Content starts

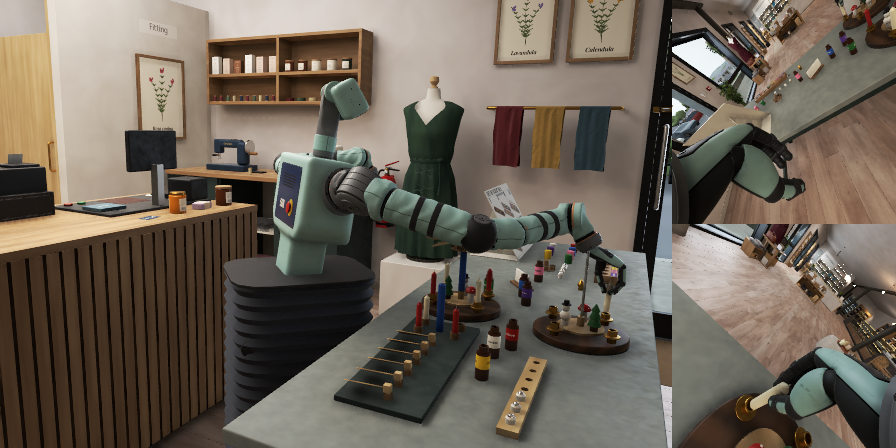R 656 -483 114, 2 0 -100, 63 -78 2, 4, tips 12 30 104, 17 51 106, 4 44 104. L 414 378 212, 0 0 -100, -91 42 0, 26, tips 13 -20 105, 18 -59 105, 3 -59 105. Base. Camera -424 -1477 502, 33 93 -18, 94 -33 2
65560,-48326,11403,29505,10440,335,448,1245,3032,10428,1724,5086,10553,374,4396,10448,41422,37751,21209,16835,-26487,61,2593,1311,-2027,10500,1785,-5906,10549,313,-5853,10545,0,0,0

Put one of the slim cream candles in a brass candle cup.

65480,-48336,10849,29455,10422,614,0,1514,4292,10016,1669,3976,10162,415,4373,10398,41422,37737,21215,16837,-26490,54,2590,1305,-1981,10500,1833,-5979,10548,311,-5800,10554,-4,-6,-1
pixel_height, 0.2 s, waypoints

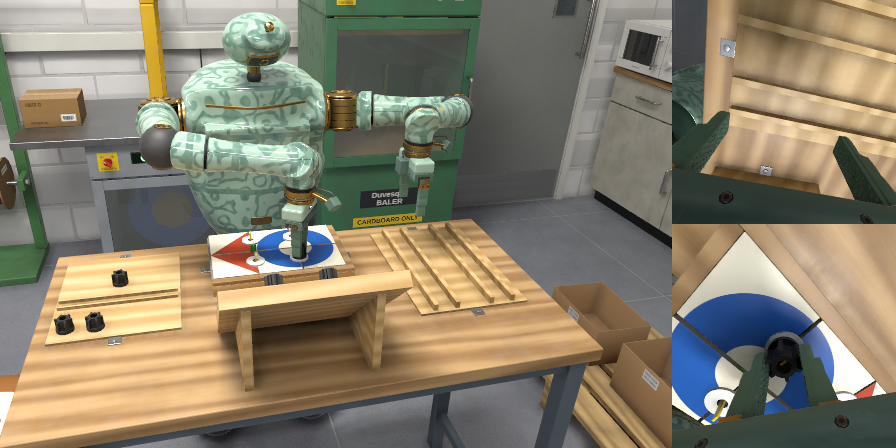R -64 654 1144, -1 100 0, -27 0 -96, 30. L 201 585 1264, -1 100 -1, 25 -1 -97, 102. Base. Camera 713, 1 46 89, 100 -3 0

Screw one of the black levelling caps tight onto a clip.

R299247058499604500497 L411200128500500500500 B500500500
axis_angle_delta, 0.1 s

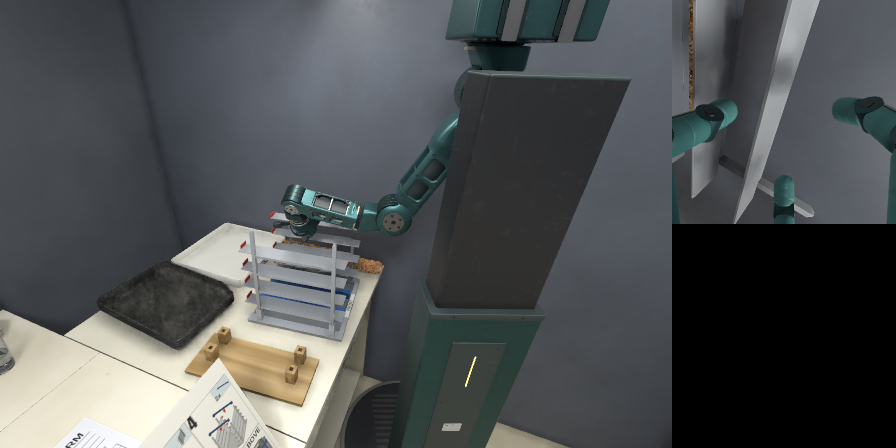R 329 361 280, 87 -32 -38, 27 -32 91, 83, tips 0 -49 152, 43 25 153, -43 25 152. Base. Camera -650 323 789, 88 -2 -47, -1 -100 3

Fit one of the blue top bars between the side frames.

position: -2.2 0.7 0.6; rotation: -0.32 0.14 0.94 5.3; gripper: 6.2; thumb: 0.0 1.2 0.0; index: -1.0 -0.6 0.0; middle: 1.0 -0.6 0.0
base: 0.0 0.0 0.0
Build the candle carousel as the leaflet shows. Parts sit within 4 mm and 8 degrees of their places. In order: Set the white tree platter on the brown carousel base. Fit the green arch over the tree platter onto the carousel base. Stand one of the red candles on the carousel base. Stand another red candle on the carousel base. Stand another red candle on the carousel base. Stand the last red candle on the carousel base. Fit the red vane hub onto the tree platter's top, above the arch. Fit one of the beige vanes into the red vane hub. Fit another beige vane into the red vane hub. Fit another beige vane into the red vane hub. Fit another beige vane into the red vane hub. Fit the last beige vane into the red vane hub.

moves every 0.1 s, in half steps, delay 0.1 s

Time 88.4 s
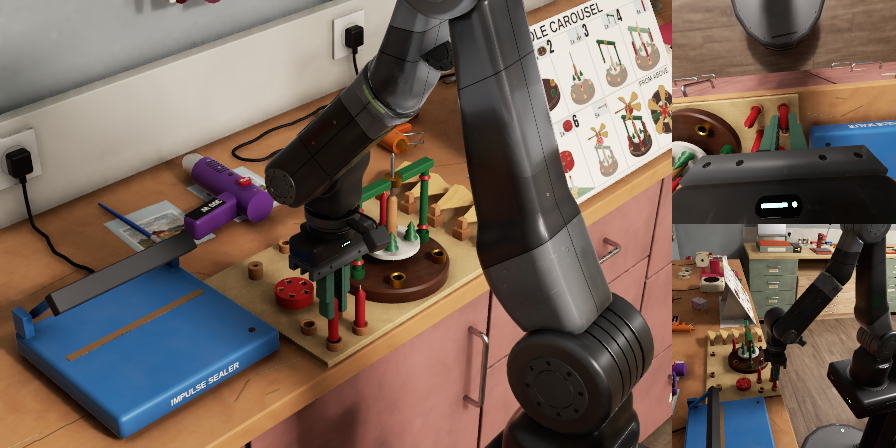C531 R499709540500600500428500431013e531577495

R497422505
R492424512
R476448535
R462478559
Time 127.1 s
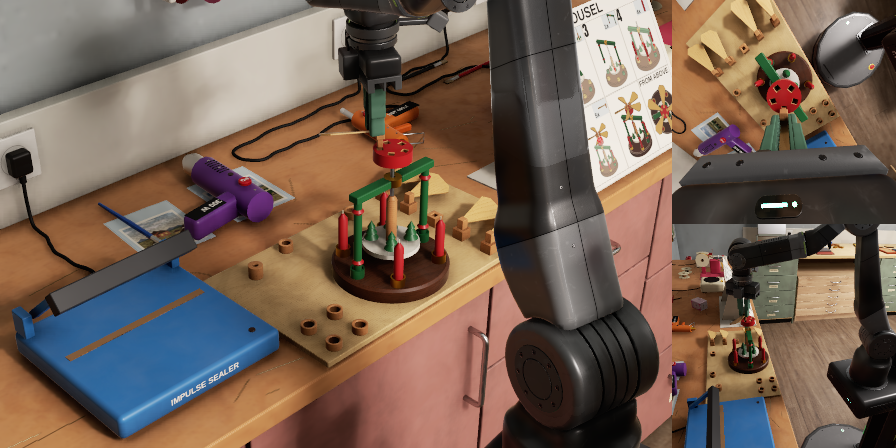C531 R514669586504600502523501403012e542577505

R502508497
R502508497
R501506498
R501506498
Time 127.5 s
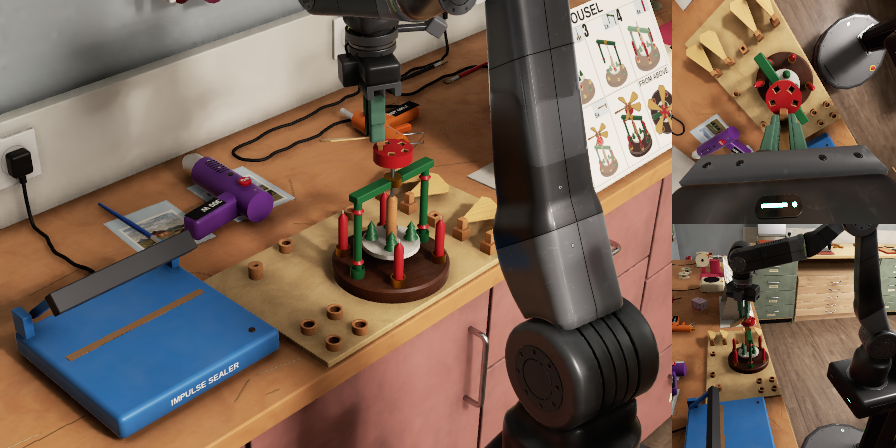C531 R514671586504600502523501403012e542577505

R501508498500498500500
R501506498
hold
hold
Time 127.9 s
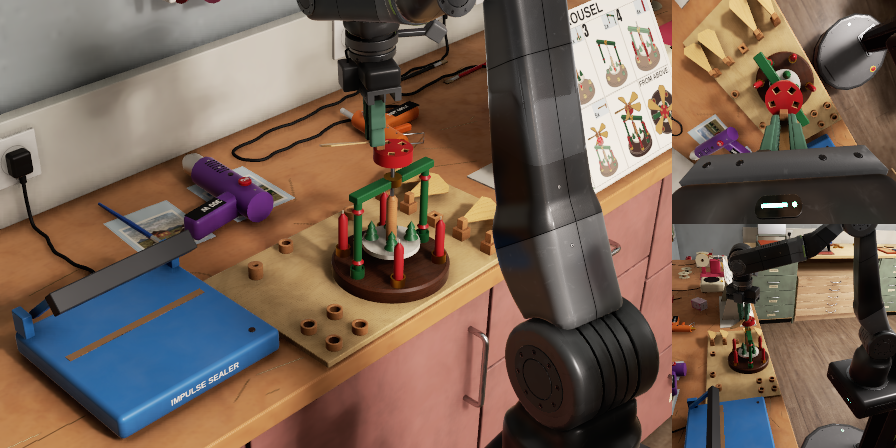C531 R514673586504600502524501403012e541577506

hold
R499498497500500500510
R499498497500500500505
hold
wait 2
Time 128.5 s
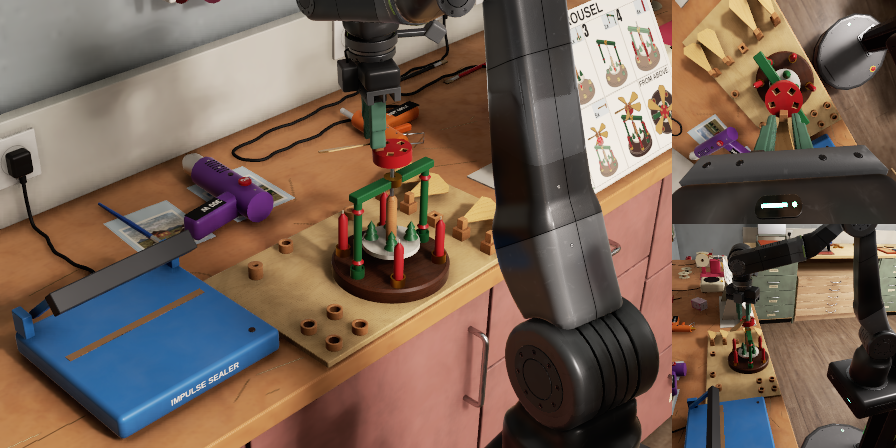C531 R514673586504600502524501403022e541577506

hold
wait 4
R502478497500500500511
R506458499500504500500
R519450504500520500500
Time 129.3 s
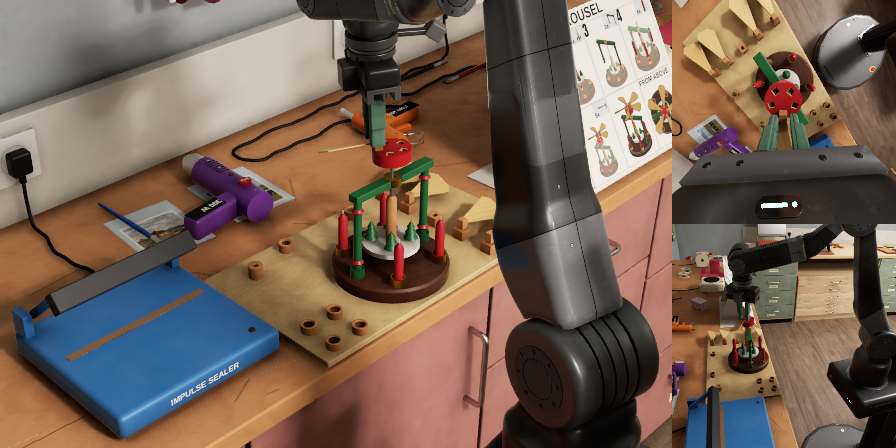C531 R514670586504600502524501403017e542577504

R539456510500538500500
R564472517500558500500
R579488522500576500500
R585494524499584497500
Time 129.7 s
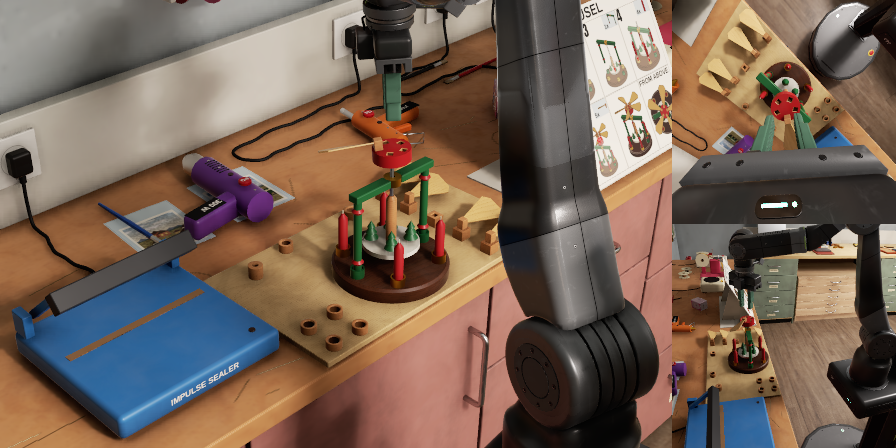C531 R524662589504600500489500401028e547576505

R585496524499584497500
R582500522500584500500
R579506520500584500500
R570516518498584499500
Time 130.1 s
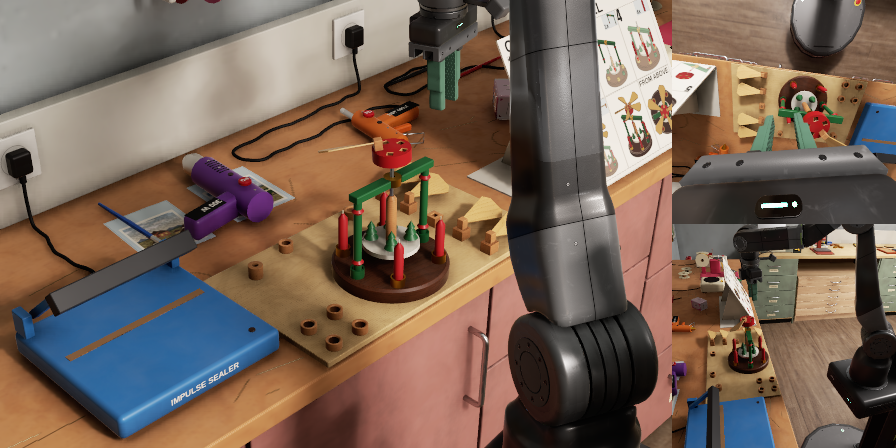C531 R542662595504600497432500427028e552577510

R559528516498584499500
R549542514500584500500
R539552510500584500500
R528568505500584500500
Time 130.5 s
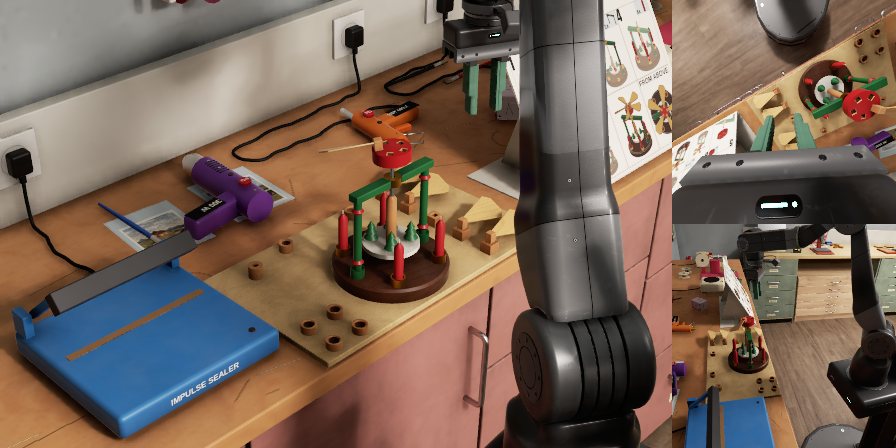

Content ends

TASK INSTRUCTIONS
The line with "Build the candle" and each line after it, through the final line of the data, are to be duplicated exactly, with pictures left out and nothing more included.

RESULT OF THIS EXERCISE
Build the candle carousel as the leaflet shows. Parts sit within 4 mm and 8 degrees of their places. In order: Set the white tree platter on the brown carousel base. Fit the green arch over the tree platter onto the carousel base. Stand one of the red candles on the carousel base. Stand another red candle on the carousel base. Stand another red candle on the carousel base. Stand the last red candle on the carousel base. Fit the red vane hub onto the tree platter's top, above the arch. Fit one of the beige vanes into the red vane hub. Fit another beige vane into the red vane hub. Fit another beige vane into the red vane hub. Fit another beige vane into the red vane hub. Fit the last beige vane into the red vane hub.

moves every 0.1 s, in half steps, delay 0.1 s

Time 88.4 s
C531 R499709540500600500428500431013e531577495

R497422505
R492424512
R476448535
R462478559
Time 127.1 s
C531 R514669586504600502523501403012e542577505

R502508497
R502508497
R501506498
R501506498
Time 127.5 s
C531 R514671586504600502523501403012e542577505

R501508498500498500500
R501506498
hold
hold
Time 127.9 s
C531 R514673586504600502524501403012e541577506

hold
R499498497500500500510
R499498497500500500505
hold
wait 2
Time 128.5 s
C531 R514673586504600502524501403022e541577506

hold
wait 4
R502478497500500500511
R506458499500504500500
R519450504500520500500
Time 129.3 s
C531 R514670586504600502524501403017e542577504

R539456510500538500500
R564472517500558500500
R579488522500576500500
R585494524499584497500
Time 129.7 s
C531 R524662589504600500489500401028e547576505

R585496524499584497500
R582500522500584500500
R579506520500584500500
R570516518498584499500
Time 130.1 s
C531 R542662595504600497432500427028e552577510

R559528516498584499500
R549542514500584500500
R539552510500584500500
R528568505500584500500
Time 130.5 s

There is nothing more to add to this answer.